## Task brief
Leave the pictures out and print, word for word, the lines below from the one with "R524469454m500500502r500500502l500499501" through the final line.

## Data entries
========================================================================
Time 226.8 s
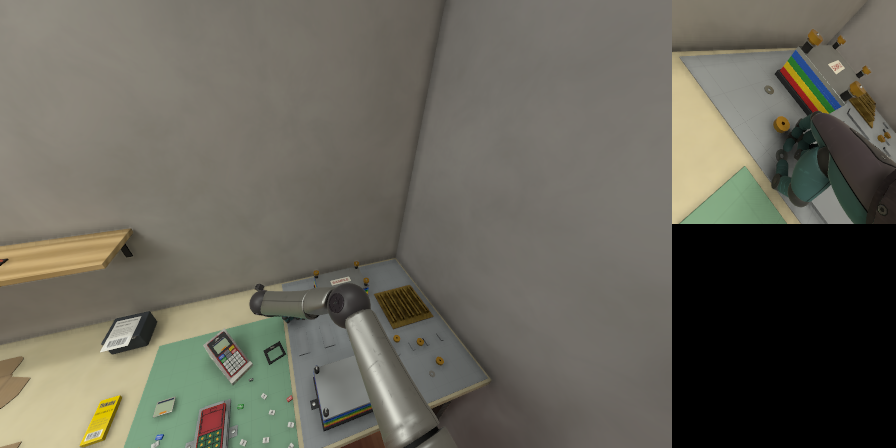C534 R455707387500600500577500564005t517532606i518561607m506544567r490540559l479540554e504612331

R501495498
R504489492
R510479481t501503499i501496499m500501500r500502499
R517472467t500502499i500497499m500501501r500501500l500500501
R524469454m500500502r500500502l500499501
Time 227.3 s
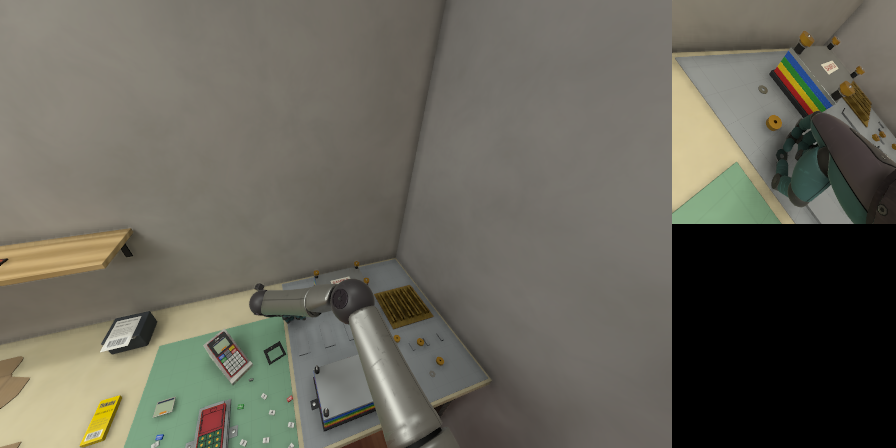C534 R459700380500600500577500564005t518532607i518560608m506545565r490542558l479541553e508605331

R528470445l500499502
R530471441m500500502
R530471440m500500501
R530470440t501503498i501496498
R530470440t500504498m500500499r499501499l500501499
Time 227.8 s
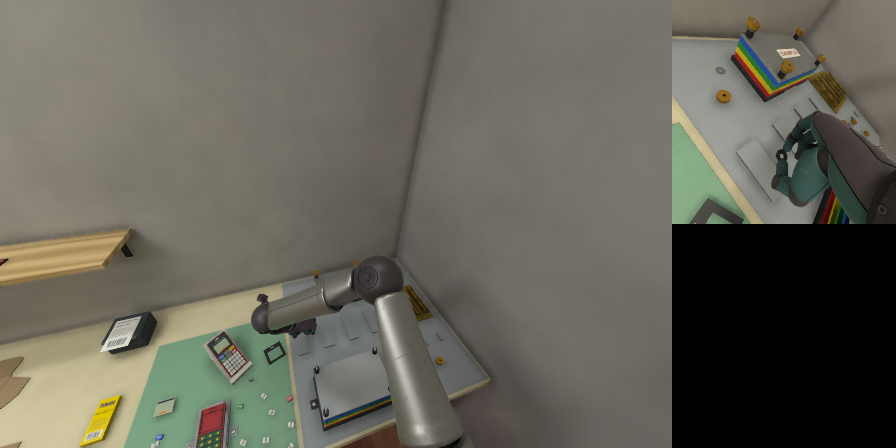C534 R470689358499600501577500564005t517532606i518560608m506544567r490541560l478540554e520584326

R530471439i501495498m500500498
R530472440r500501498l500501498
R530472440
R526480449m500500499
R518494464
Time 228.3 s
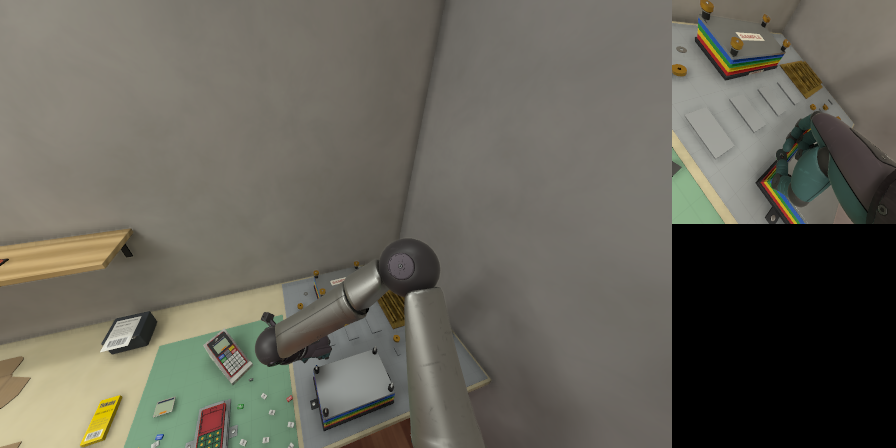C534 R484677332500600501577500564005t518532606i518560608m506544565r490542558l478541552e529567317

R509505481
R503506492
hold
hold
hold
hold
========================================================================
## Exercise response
R524469454m500500502r500500502l500499501
Time 227.3 s
C534 R459700380500600500577500564005t518532607i518560608m506545565r490542558l479541553e508605331

R528470445l500499502
R530471441m500500502
R530471440m500500501
R530470440t501503498i501496498
R530470440t500504498m500500499r499501499l500501499
Time 227.8 s
C534 R470689358499600501577500564005t517532606i518560608m506544567r490541560l478540554e520584326

R530471439i501495498m500500498
R530472440r500501498l500501498
R530472440
R526480449m500500499
R518494464
Time 228.3 s
C534 R484677332500600501577500564005t518532606i518560608m506544565r490542558l478541552e529567317

R509505481
R503506492
hold
hold
hold
hold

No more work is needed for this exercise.